State 1 covers the body of the first loop and the small bit of code between it and the start of the second loop. Here we can see the same sort of straightforward transform as the initial state, with two new things to highlight:

  1. The yield; statement is simply replaced with return GeneratorState::Yielded(());. Because the yield is at the end of the loop the next statement to execute after resuming is the start of the loop again so this is relatively simple. In a more complicated generator where there is a yield in the middle of a loop you would need to split the body across multiple states and bounce between them until complete.

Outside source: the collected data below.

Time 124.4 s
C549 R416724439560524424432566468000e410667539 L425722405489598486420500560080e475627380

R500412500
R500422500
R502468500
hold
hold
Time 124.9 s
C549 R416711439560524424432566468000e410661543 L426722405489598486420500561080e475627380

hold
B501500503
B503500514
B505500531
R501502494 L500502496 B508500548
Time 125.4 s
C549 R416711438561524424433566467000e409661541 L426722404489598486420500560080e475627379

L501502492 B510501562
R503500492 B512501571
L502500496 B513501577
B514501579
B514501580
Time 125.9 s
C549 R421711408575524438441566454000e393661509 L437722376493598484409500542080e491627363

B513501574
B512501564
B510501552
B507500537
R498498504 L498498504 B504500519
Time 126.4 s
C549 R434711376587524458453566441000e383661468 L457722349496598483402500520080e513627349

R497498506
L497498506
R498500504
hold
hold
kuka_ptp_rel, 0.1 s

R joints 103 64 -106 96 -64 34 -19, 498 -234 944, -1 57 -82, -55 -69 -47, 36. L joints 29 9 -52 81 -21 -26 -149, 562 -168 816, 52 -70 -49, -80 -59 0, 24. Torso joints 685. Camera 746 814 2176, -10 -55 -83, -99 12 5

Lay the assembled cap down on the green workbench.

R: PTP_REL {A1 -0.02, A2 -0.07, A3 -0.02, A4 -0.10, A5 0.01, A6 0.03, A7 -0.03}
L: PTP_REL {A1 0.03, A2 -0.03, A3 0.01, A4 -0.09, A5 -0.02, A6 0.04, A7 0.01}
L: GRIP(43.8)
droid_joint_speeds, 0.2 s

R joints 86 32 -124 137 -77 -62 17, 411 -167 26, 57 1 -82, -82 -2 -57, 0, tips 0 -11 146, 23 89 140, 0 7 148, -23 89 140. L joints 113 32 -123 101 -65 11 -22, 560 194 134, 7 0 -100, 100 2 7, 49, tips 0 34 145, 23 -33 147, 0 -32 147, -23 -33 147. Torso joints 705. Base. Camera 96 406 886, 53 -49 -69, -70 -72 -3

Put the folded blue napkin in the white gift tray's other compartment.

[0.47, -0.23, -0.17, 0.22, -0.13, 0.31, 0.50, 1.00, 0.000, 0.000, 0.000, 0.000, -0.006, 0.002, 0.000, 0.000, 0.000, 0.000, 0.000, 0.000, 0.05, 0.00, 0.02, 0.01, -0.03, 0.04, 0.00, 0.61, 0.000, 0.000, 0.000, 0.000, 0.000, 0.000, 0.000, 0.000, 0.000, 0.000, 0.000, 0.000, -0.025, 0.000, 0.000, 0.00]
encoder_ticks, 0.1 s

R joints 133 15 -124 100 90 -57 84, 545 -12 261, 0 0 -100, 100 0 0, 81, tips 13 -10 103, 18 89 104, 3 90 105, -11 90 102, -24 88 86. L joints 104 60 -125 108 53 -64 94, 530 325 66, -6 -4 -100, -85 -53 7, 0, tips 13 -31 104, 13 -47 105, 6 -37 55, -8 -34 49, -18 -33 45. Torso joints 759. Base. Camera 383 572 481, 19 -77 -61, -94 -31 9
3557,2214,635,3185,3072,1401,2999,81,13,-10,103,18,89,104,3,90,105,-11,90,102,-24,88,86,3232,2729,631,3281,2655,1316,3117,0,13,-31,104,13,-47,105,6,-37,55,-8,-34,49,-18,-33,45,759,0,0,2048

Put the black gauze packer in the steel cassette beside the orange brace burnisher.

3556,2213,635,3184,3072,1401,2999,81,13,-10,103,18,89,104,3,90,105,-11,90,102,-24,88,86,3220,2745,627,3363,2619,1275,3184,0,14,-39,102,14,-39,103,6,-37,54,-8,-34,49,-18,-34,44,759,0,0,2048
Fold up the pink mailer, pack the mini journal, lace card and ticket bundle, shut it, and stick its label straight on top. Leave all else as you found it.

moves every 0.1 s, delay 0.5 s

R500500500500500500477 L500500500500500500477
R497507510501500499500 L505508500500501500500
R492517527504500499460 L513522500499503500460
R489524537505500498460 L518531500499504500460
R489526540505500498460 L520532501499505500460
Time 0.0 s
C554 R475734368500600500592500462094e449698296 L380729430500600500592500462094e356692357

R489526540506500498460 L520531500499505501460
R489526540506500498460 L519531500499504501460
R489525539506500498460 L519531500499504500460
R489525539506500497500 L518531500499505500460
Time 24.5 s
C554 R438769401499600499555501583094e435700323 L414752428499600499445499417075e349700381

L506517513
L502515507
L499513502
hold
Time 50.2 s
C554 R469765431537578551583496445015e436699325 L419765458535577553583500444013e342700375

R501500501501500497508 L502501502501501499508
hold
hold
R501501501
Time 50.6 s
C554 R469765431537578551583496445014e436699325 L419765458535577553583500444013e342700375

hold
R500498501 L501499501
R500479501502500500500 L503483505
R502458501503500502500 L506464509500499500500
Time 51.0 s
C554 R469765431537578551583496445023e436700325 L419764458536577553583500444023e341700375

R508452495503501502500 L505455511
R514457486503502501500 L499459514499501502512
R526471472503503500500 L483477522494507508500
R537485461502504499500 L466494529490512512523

  2. The pinned variable is dropped at the end of its containing block. We have to use drop_in_place here to avoid moving it before dropping, it doesn’t matter for this variable but if we were awaiting some !Unpin futures here then we would cause unsoundness if they were moved before Drop::drop was called.

State 2

2 => {
    let pad_2 = loop {
        if let Poll::Ready(x) = poll_with_tls_waker(
            Pin::new_unchecked(self.pinned_2.get_mut()),
        ) {
            break x;
        }
        return GeneratorState::Yielded(());
    };
    let result = ptr::read(self.data_2.as_mut_ptr())
        .into_iter()
        .zip(pad_2)
        .map(|(a, b)| a ^ b)
        .collect();
    ptr::drop_in_place(self.pinned_2.as_mut_ptr());
    ptr::drop_in_place(self.pad_1.as_mut_ptr());
    ptr::drop_in_place(self.data_1.as_mut_ptr());
    self.state = -1;
    GeneratorState::Complete(result)
}

Another straightforward transform for the body of the second loop, final statement, and implicit drops of all the closure variables. This is the first time we use a variable by value, we have to use ptr::read to move the final data variable out to call into_iter on it, since we have passed ownership of it off to Vec::into_iter we don’t drop this variable, but do drop everything else remaining alive before returning the final result.

Error states

-1 => panic!("ManualGenerator polled after completion"),
-2 => panic!("ManualGenerator polled after dropped"),
_ => panic!("ManualGenerator polled with invalid state"),

We reserve two states for all generators: the generator has completed successfully and the generator has been dropped. A generator should never be polled after either of these states is reached, and should never be able to get into any state we aren’t otherwise handling, so we panic if these are reached.

Drop

impl<'a> Drop for ManualGenerator<'a> {
    fn drop(&mut self) {
        match self.state {
            0 => unsafe {
                ptr::drop_in_place(self.data_1.as_mut_ptr());
            },
            1 => unsafe {
                ptr::drop_in_place(self.pinned_1.as_mut_ptr());
                ptr::drop_in_place(self.pad_1.as_mut_ptr());
                ptr::drop_in_place(self.data_1.as_mut_ptr());
            },
            2 => unsafe {
                ptr::drop_in_place(self.pinned_2.as_mut_ptr());
                ptr::drop_in_place(self.data_2.as_mut_ptr());
                ptr::drop_in_place(self.pad_1.as_mut_ptr());
                ptr::drop_in_place(self.data_1.as_mut_ptr());
            },
            -1 => { /* Everything already dropped in resume */ }
            -2 => panic!("ManualGenerator dropped twice"),
            _ => panic!("ManualGenerator dropped with invalid state"),
        }
        self.state = -2;
    }
}

Since we are using MaybeUninit for the fields we also need to implement Drop for our generator manually, the compiler generated drop glue will not do anything. We need to then check what state we are in and drop all the variables that are still alive, before finally marking ourselves as dropped.

ManualGenerator::new

impl<'a> ManualGenerator<'a> {
    fn new(data: &'a mut AsyncRead) -> Self {
        ManualGenerator {
            state: 0,
            data_1: MaybeUninit::new(data),
            pad_1: MaybeUninit::uninitialized(),
            pinned_1: MaybeUninit::uninitialized(),
            data_2: MaybeUninit::uninitialized(),
            pinned_2: MaybeUninit::uninitialized(),
        }
    }
}

Finally we need a way to construct the generator from the upvars, this doesn’t really get pulled out to a function in the real transform, but it’s easier to see what’s happening if it is here.